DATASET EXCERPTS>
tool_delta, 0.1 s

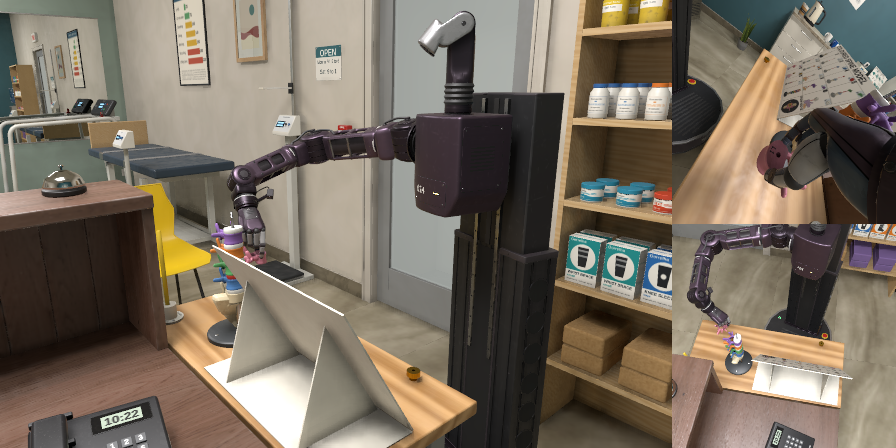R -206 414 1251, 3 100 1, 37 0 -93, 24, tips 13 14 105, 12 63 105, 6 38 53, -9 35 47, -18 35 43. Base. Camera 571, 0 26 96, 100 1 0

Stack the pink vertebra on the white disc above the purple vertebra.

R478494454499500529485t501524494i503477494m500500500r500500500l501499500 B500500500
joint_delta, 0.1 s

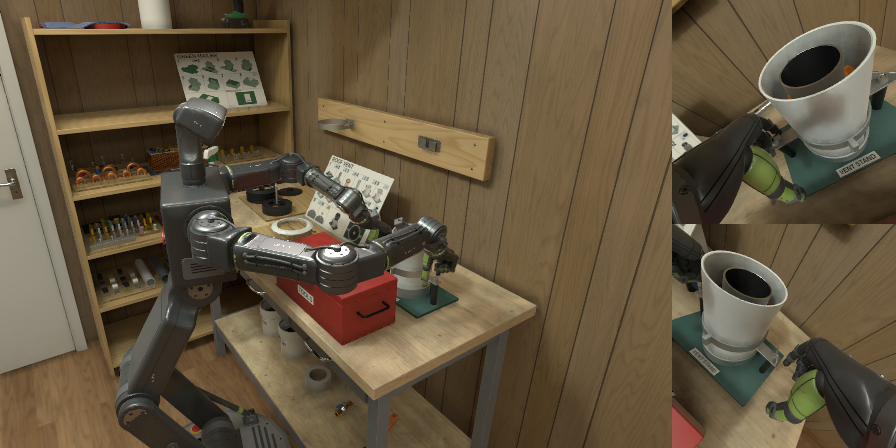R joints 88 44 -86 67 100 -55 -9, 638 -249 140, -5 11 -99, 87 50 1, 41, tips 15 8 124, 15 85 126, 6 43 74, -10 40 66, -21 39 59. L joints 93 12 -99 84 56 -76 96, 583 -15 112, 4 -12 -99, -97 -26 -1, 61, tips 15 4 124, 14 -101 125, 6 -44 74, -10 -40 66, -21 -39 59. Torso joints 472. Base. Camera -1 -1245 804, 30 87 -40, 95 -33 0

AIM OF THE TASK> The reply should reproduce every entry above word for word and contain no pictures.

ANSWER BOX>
tool_delta, 0.1 s

R -206 414 1251, 3 100 1, 37 0 -93, 24, tips 13 14 105, 12 63 105, 6 38 53, -9 35 47, -18 35 43. Base. Camera 571, 0 26 96, 100 1 0

Stack the pink vertebra on the white disc above the purple vertebra.

R478494454499500529485t501524494i503477494m500500500r500500500l501499500 B500500500
joint_delta, 0.1 s

R joints 88 44 -86 67 100 -55 -9, 638 -249 140, -5 11 -99, 87 50 1, 41, tips 15 8 124, 15 85 126, 6 43 74, -10 40 66, -21 39 59. L joints 93 12 -99 84 56 -76 96, 583 -15 112, 4 -12 -99, -97 -26 -1, 61, tips 15 4 124, 14 -101 125, 6 -44 74, -10 -40 66, -21 -39 59. Torso joints 472. Base. Camera -1 -1245 804, 30 87 -40, 95 -33 0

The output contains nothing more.